Generate a function to calculate a wasserstein distance — wasserstein

Usage

wasserstein_calculator(obs, debias = FALSE, bootstraps = 1)

Arguments

obs: A vector of observations
debias: Should the simulations be shifted to match the mean of the observed data
bootstraps: Randomly resample from the simulated data points to match the observed size this many times and combine the output by averaging. The alternative, when this is 1 (the default) matches the sizes by selecting and/or repeating the simulated data points in order (deterministically)

Value

a function that takes parameter sim and returns a length normalised wasserstein distance. This is the average distance an individual data point must be shifted to match the reference data normalised by the average distance of the reference data from the mean.
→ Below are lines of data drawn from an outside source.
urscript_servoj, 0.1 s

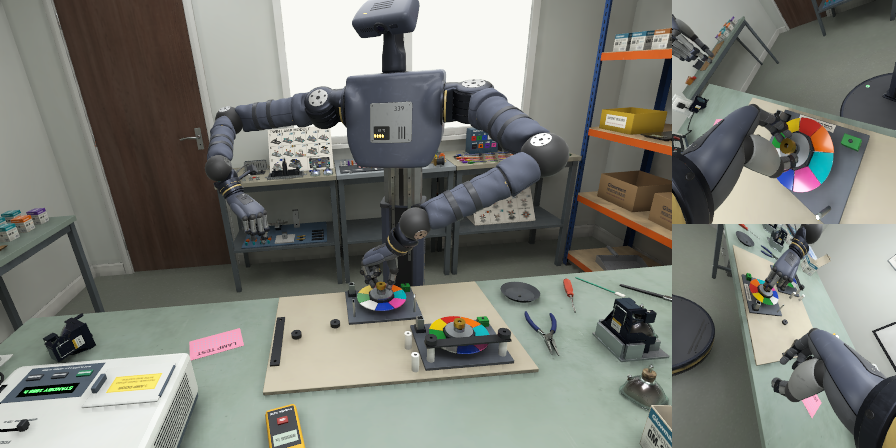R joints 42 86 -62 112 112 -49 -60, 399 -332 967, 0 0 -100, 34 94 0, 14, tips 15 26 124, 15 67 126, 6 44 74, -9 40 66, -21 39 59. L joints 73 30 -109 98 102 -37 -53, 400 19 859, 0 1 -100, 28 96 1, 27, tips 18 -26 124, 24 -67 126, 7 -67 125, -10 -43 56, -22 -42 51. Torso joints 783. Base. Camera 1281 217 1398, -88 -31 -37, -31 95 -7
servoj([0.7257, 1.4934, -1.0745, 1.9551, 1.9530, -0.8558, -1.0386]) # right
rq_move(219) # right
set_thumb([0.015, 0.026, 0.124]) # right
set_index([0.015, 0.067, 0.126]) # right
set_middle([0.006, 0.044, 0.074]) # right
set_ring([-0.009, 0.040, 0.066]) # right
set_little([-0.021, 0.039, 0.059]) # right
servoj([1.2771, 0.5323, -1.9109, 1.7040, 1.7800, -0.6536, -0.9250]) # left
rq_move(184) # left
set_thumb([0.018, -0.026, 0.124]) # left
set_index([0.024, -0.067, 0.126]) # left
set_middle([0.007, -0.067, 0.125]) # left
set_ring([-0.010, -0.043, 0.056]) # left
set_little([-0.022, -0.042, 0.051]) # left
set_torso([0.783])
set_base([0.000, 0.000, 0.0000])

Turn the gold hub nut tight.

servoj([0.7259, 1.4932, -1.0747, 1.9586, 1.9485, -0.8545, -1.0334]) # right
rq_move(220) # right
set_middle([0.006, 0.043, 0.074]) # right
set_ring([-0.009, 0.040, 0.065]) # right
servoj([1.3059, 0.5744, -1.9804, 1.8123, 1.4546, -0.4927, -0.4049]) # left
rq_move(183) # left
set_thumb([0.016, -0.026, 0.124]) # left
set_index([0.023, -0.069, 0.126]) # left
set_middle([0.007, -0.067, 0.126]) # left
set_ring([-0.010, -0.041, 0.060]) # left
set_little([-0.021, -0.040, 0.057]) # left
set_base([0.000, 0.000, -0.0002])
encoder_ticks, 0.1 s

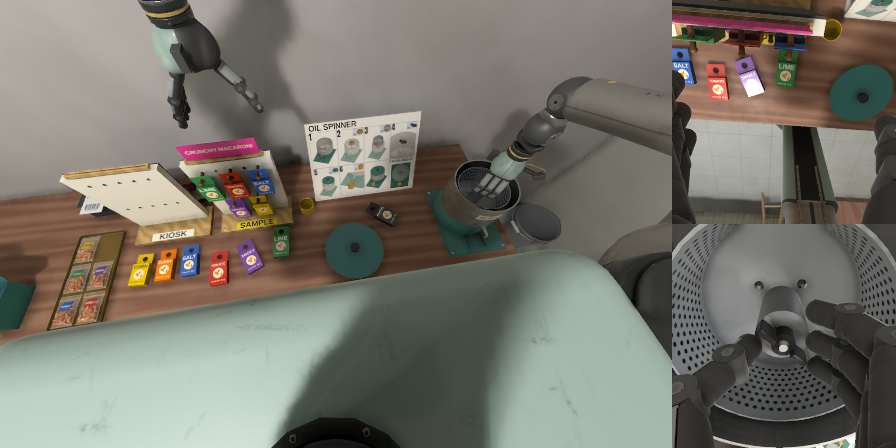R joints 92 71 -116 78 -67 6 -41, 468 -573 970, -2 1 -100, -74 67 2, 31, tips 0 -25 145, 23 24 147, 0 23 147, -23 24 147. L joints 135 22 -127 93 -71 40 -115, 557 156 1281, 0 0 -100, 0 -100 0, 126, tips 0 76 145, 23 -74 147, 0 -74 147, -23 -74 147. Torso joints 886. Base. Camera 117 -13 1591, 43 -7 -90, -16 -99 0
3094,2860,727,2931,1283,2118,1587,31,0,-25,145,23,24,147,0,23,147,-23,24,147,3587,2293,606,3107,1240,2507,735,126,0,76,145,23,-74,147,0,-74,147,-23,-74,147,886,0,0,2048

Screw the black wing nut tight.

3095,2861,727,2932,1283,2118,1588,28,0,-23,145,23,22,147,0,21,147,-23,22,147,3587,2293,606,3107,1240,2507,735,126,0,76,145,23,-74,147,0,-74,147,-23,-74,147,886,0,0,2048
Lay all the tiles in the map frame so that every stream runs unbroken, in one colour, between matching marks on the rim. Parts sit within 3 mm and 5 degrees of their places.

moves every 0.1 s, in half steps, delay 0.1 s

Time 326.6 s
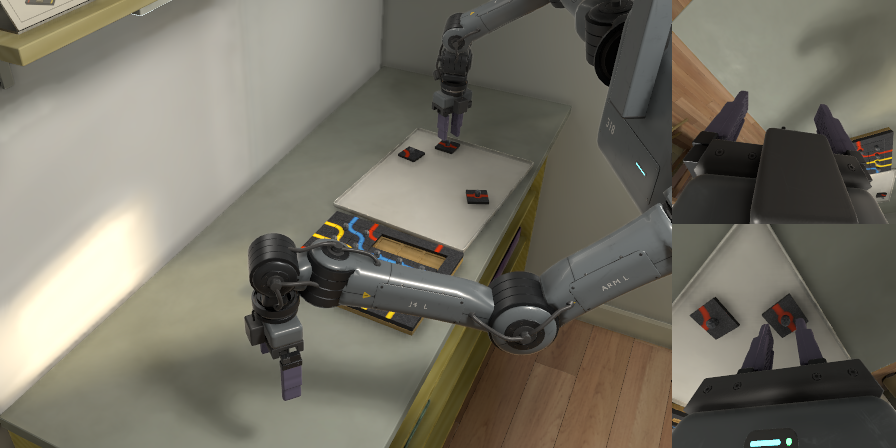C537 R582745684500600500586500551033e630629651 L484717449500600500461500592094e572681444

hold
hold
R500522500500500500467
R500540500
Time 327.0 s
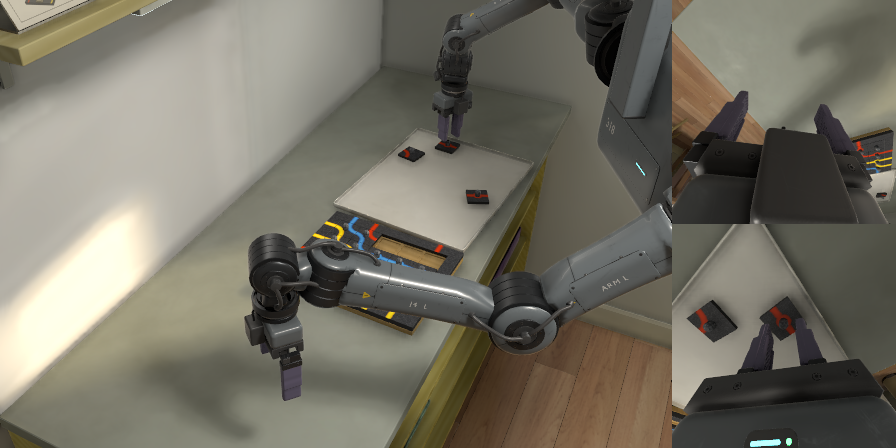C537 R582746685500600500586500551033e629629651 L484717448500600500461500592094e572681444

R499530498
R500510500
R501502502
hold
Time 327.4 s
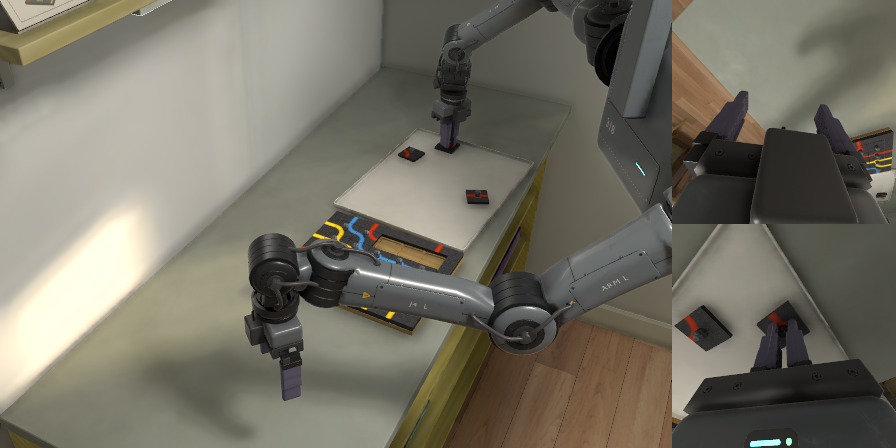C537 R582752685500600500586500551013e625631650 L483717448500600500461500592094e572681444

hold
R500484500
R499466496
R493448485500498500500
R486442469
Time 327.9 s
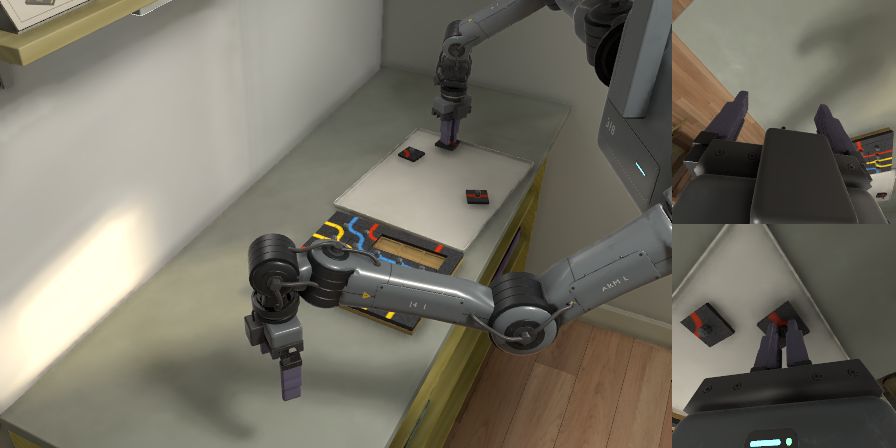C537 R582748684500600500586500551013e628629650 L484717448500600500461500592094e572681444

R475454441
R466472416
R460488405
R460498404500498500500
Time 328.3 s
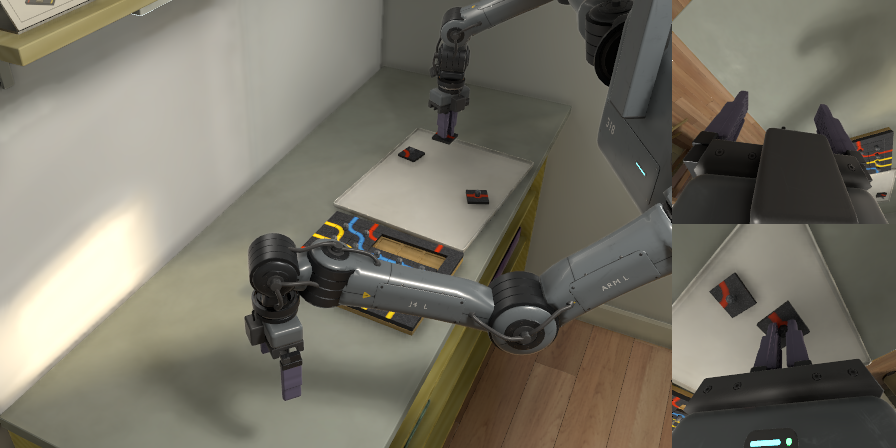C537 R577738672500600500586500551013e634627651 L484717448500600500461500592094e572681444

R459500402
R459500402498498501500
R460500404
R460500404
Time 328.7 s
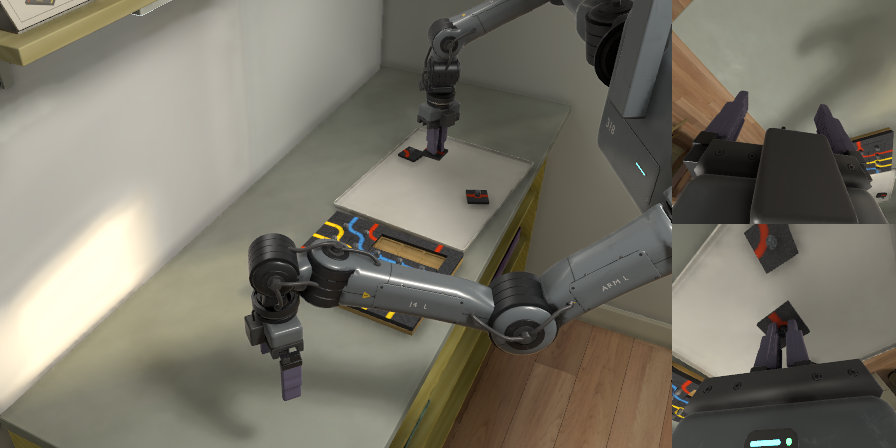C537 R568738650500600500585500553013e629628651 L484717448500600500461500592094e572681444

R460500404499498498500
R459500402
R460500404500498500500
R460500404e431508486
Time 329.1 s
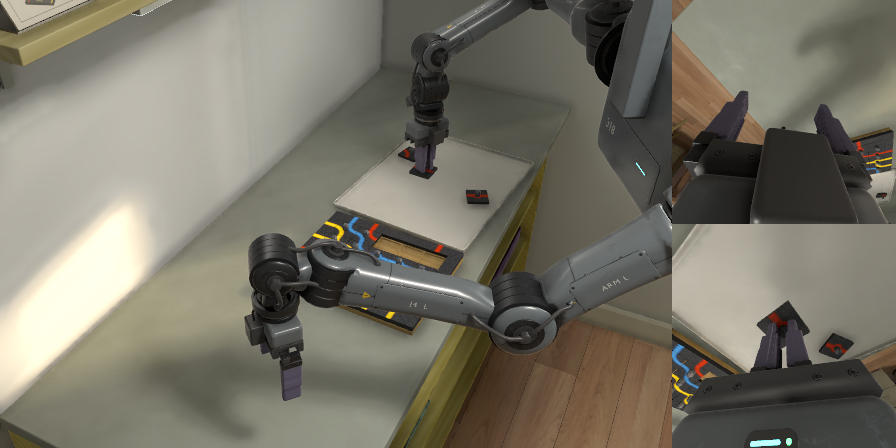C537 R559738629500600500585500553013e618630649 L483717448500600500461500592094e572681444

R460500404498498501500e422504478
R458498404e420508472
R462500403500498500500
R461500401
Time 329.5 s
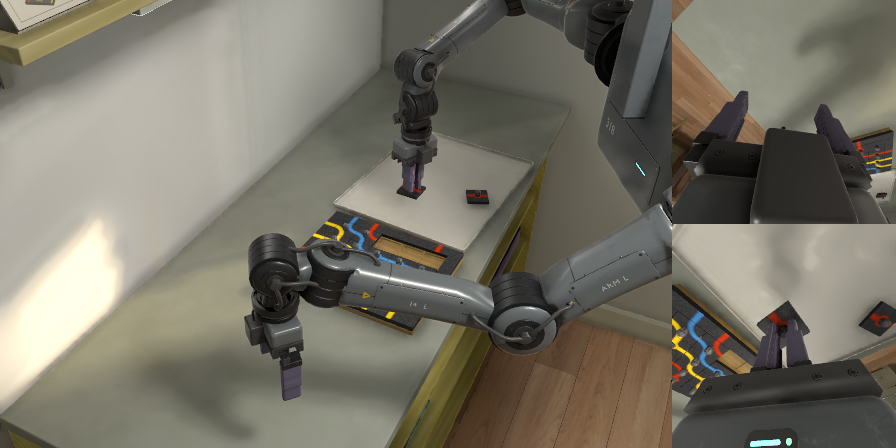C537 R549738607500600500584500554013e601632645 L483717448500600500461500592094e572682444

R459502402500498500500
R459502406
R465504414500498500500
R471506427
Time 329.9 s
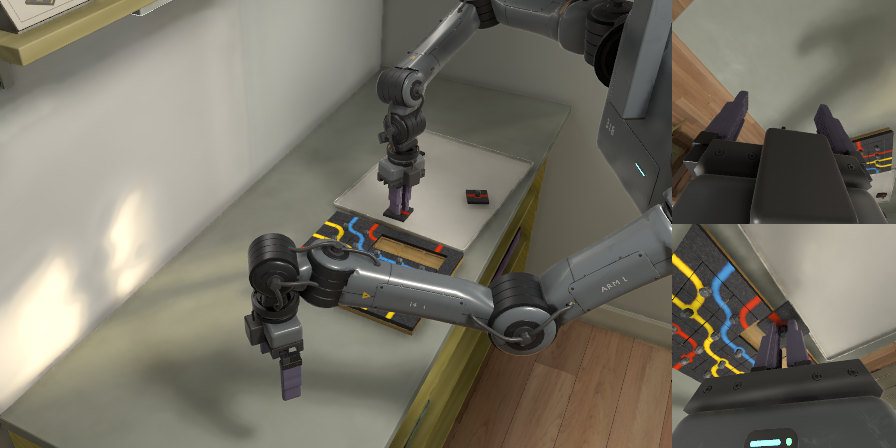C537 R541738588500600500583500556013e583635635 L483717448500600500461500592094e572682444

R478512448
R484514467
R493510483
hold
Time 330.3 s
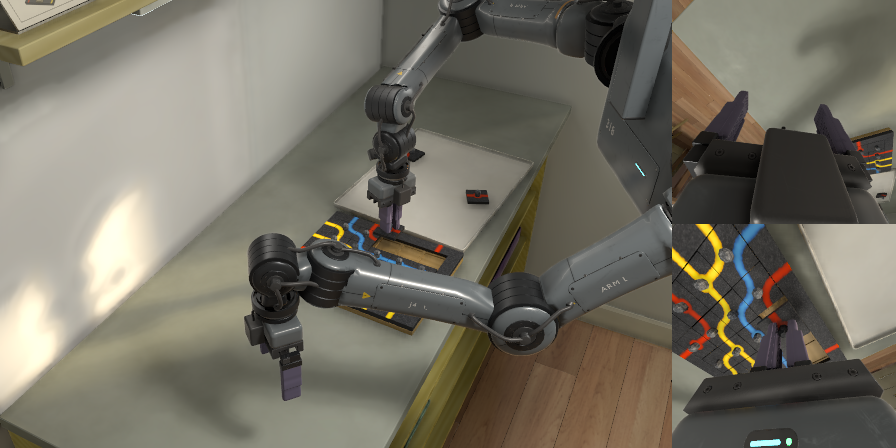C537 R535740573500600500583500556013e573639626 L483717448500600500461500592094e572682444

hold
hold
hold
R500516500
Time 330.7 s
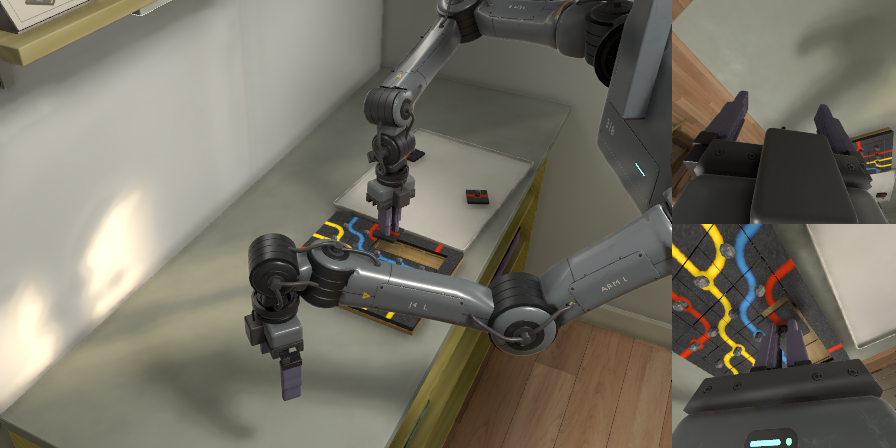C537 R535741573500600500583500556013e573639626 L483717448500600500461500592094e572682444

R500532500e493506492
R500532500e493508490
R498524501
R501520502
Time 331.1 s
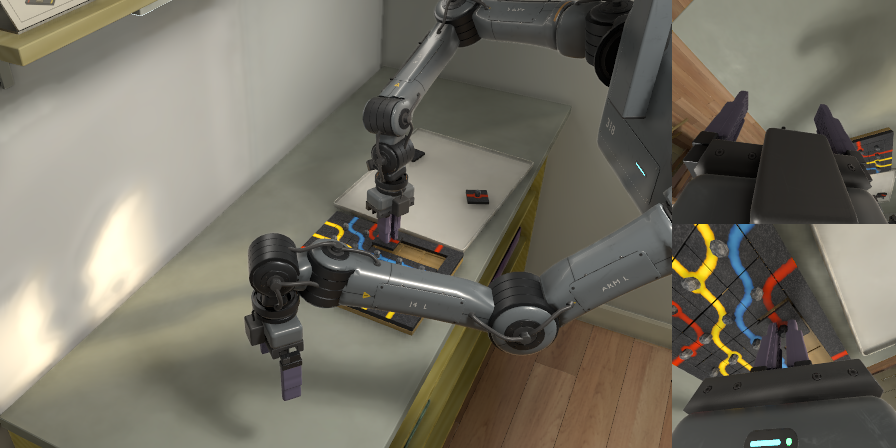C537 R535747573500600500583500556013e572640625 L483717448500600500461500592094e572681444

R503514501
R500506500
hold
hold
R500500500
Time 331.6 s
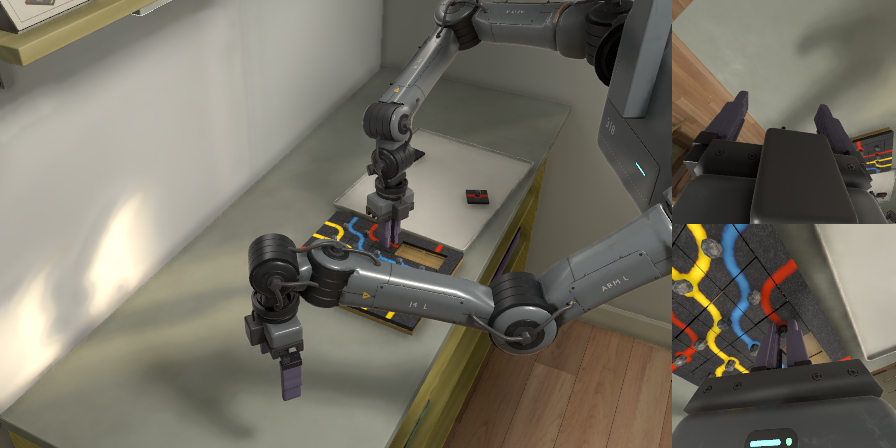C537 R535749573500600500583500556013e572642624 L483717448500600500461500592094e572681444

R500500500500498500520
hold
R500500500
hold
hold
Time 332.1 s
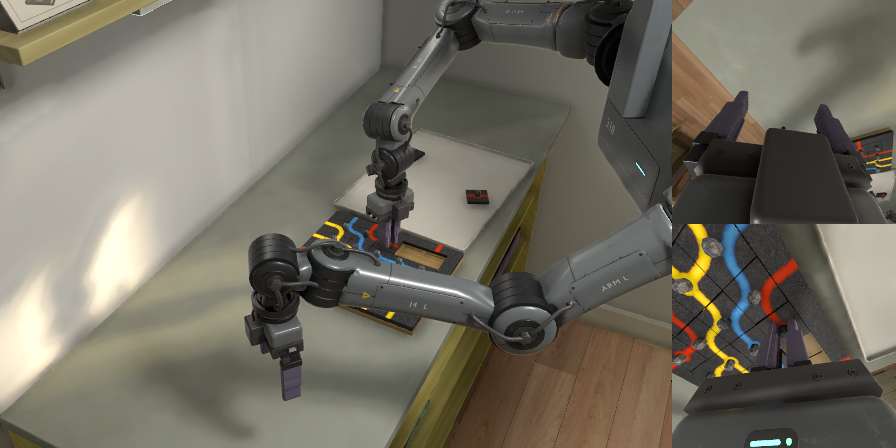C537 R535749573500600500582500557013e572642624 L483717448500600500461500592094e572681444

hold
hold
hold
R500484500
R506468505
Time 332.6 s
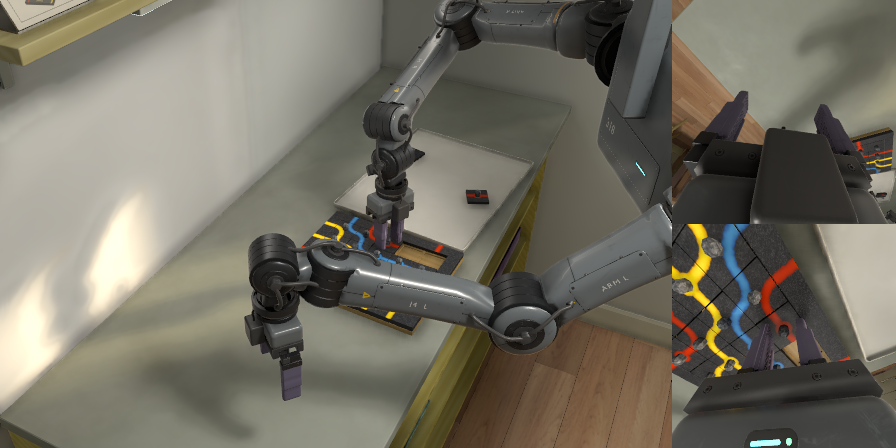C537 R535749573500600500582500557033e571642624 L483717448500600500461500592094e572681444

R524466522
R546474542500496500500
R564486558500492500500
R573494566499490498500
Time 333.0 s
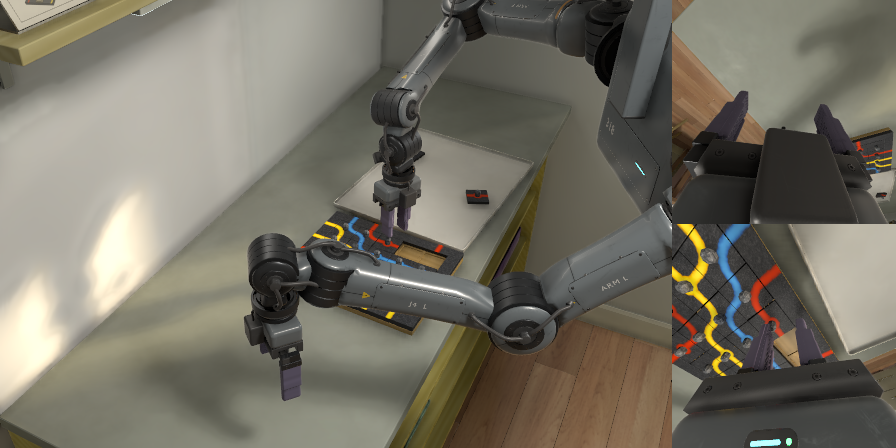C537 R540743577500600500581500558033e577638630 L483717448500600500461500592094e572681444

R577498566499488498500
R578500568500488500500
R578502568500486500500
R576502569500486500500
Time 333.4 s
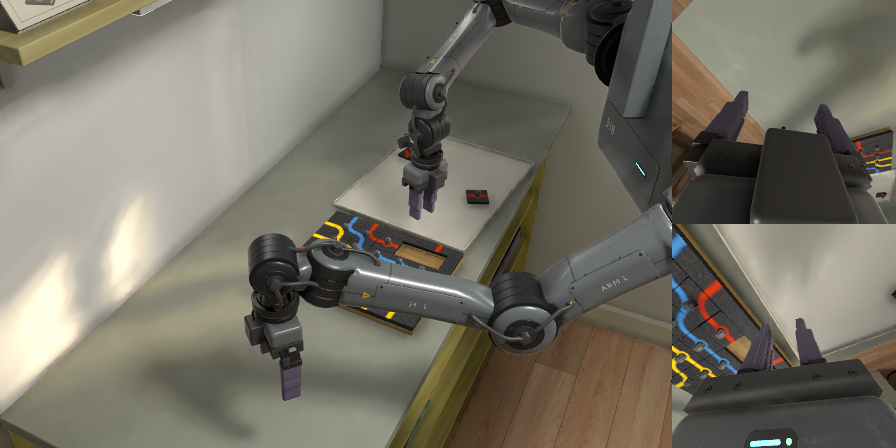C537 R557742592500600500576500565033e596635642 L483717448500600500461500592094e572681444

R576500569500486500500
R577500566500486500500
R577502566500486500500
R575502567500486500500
The function also takes a p parameter which can be a progressr progress bar which must be named.

Details

This function takes reference data in the forms of individual observations in the form of for example event times and returns a crated function to calculate the wasserstein distance from simulated data to the observed data. For large simulations this will be quicker than calculate_wasserstein but must be used with a crated scorer_fn

In the comparison unequal lengths of the data can be accommodated. The simulated data is recycled, and sampled, until the same length as the observed data before the comparison.

Unit tests



tmp = wasserstein_calculator(0:10)

# zero if no distance
testthat::expect_equal(tmp(0:10), 0)
testthat::expect_equal(tmp(10:0), 0)

Examples


# example case counts from an exponential growth process
sim = rexpgrowth(1000, 0.05, 40, 0)
obs = rexpgrowth(1000, 0.075, 40, 0)
obs2 = rexpgrowth(1000, 0.05, 40, 0)

calc = wasserstein_calculator(sim)

# obs is a different distribution to sim (larger growth)
calc(obs)
#> [1] 0.3260278

# obs2 is from the same distribution as sim so the RMSE should be lower:
calc(obs2)
#> [1] 0.09023579